Jean-Louis PRÉVOST

Nointel 1745 - Paris 1827

Biography

Relatively little is known of the life of Jean-Louis Prévost the Younger, who was born into an extended family of artists who were particularly known as still life painters, and which included his brothers Jean-Jacques and Guillaume. Born in Nointel, near Beaumont-sur-Oise in northern France, Jean-Louis Prévost studied with the flower painter Jean-Jacques Bachelier at the Manufacture Royale de Sèvres and exhibited his work for the first time at the Académie Royale at the age of fourteen. Devoting himself mainly to paintings and watercolours of flowers and fruit subjects, Prévost was, together with his brothers, commissioned by the fermier-général Jacques-Jérémie Roussel to paint the plants and flowers in the gardens of his château at La Celle-Saint-Cloud, near Versailles, resulting in the twelve-volume compendium of around 1,800 gouache studies known as the Horti Cellensis Plantarum Icones, acquired by the Natural History Library in Paris in 1782. A member of the Académie de Saint-Luc, Prévost became known in particular for his botanical watercolours, which were regularly shown at the Paris Salons.
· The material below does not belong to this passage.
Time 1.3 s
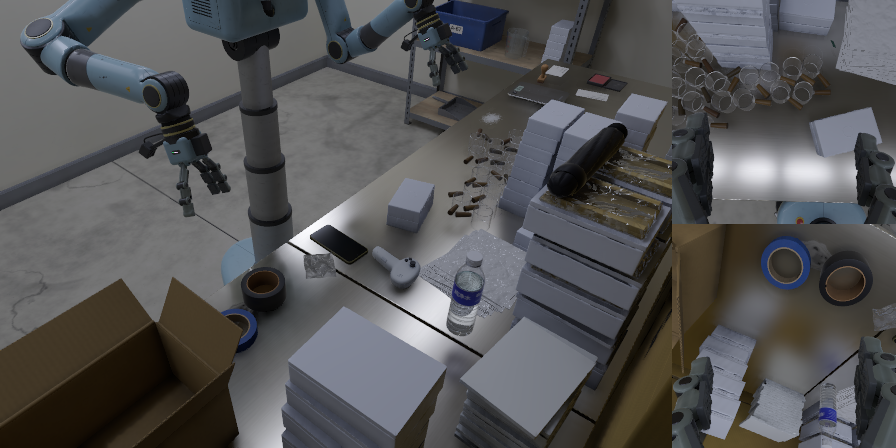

In 1791 Prévost began work on another volume of forty-eight botanical watercolours, which was eventually published, in several portfolios, with the title Collection de fleurs et fruits, peints d’après nature par Jean-Louis Prévost, et tirés de son portefeuille in 1805. Although highly accurate, these works were not overtly scientific in nature and were intended for the use of designers of fabric, embroidery and porcelain. By the middle of the 1790s Prévost had been granted accommodation in the Manufacture des Gobelins on the rue Mouffetard in Paris, where he lived for some thirty years. Many of Prévost’s watercolours were reproduced, with great sensitivity, as coloured prints by the stipple engraver Louis-Charles Ruotte. Works by Prévost are recorded in several important private collections in France in the late 18th and early 19th centuries - notably those of Louis François de Bourbon, the Prince de Conti, Augustin Blondel de Gagny, and Pierre-Louis Eveillard, Marquis de Livois - and a large number of gouaches by the artist are today in the collection of the Bibliothèque Nationale in Paris.